Image Synthesis with Class-Aware Semantic Diffusion Models for Surgical Scene Segmentation

Yihang Zhou,Rebecca Towning,Zaid Awad,Stamatia Giannarou
2024-10-31
Abstract:Surgical scene segmentation is essential for enhancing surgical precision, yet it is frequently compromised by the scarcity and imbalance of available data. To address these challenges, semantic image synthesis methods based on generative adversarial networks and diffusion models have been developed. However, these models often yield non-diverse images and fail to capture small, critical tissue classes, limiting their effectiveness. In response, we propose the Class-Aware Semantic Diffusion Model (CASDM), a novel approach which utilizes segmentation maps as conditions for image synthesis to tackle data scarcity and imbalance. Novel class-aware mean squared error and class-aware self-perceptual loss functions have been defined to prioritize critical, less visible classes, thereby enhancing image quality and relevance. Furthermore, to our knowledge, we are the first to generate multi-class segmentation maps using text prompts in a novel fashion to specify their contents. These maps are then used by CASDM to generate surgical scene images, enhancing datasets for training and validating segmentation models. Our evaluation, which assesses both image quality and downstream segmentation performance, demonstrates the strong effectiveness and generalisability of CASDM in producing realistic image-map pairs, significantly advancing surgical scene segmentation across diverse and challenging datasets.
Computer Vision and Pattern Recognition,Artificial Intelligence
What problem does this paper attempt to address?

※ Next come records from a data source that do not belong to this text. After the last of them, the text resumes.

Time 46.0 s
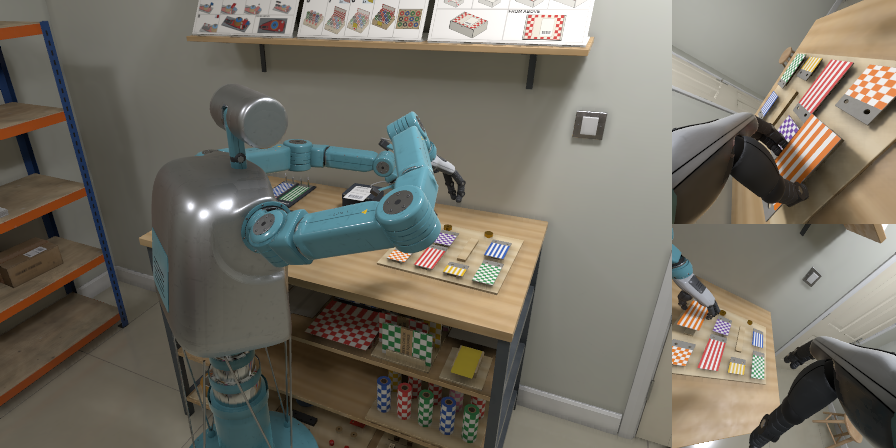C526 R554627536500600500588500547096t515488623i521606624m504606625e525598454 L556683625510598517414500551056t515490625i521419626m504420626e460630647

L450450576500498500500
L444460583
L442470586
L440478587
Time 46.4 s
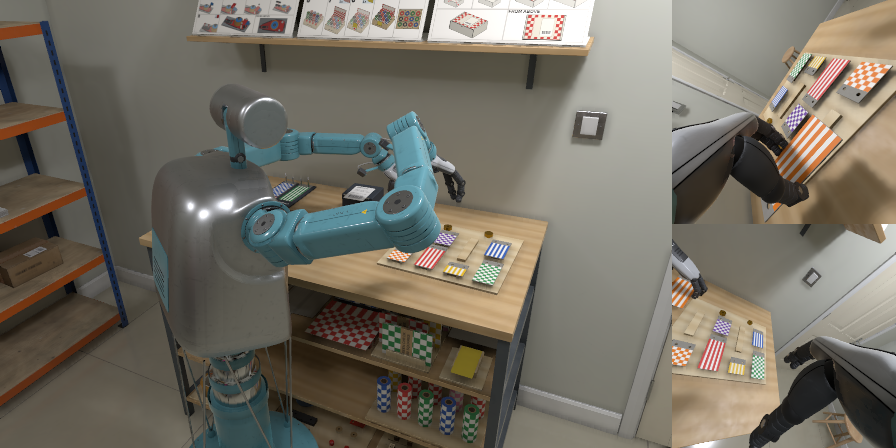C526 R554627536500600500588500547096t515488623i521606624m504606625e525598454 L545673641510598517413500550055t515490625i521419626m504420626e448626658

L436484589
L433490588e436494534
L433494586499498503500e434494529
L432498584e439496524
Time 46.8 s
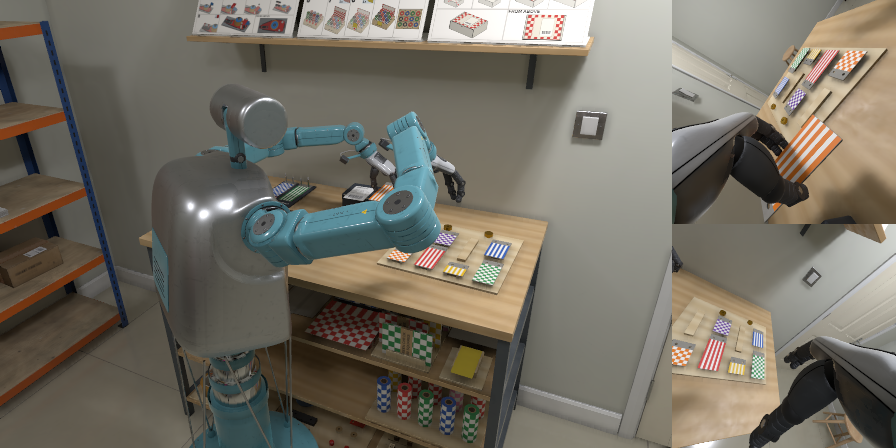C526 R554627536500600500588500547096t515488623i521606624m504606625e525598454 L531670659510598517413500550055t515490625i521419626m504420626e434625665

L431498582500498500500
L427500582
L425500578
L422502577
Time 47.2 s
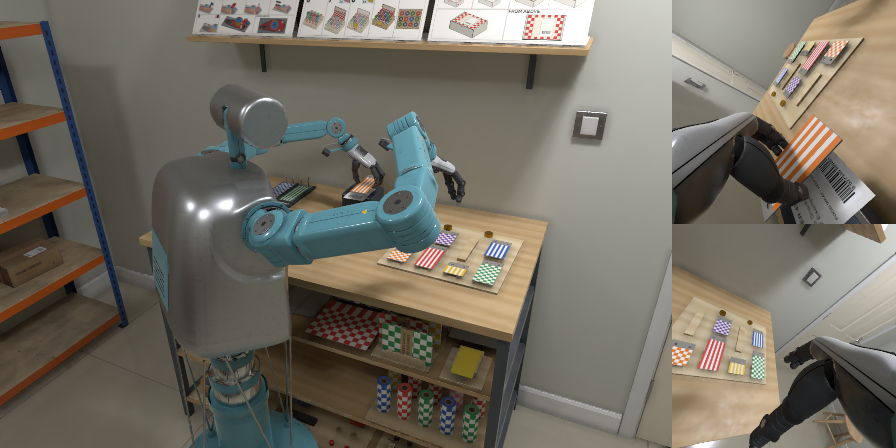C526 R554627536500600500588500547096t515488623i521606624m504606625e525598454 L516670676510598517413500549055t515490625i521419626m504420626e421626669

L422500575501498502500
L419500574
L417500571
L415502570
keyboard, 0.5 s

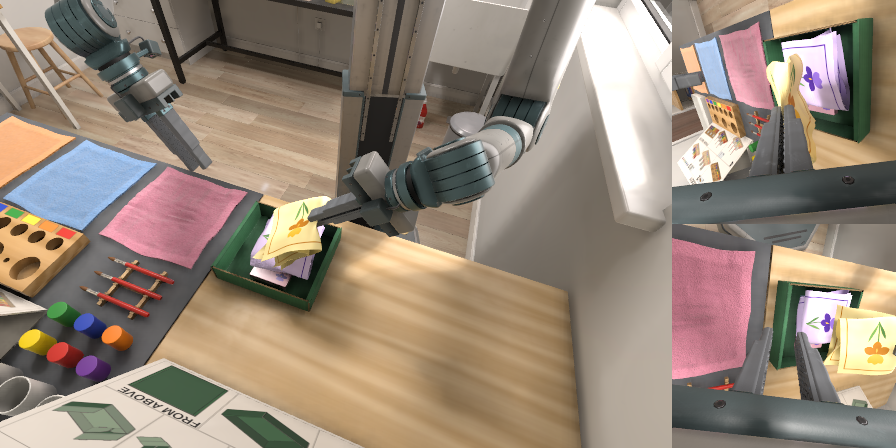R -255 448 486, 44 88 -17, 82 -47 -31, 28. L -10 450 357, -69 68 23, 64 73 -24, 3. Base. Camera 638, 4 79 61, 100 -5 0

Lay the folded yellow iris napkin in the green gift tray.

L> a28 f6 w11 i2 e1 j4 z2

This paper attempts to solve the problems of data scarcity and class imbalance in surgical scene segmentation. Specifically: 1. **Data Scarcity**: Surgical scene segmentation requires a large amount of annotated data to train the model. However, obtaining this data is both time - consuming and labor - intensive, and it is often difficult for professional surgeons to accurately annotate low - contrast areas and unclear edges. 2. **Class Imbalance**: Although existing multi - class segmentation methods perform well in segmenting large and obvious anatomical structures or surgical tools, they often have difficulty accurately identifying certain classes when these classes are significantly smaller or less frequent in the dataset. This imbalance will lead to poor generalization ability of the model for these rare classes during testing, affecting the application effect in surgery, especially in cases where precise identification of subtle abnormalities is required. To address these problems, the paper proposes a new method - **Class - Aware Semantic Diffusion Model (CASDM)**, which uses segmentation maps as conditions for image synthesis to solve the problems of data scarcity and imbalance. In addition, new loss functions (such as class - aware mean - squared - error loss and class - aware self - perception loss) are introduced to improve image quality and relevance, and text prompts are used for the first time to generate multi - class segmentation maps, thereby guiding image synthesis and enhancing the diversity of the dataset. Experimental results show that CASDM has significant advantages in generating high - quality images and improving the performance of downstream segmentation tasks, especially when dealing with scarce and challenging classes.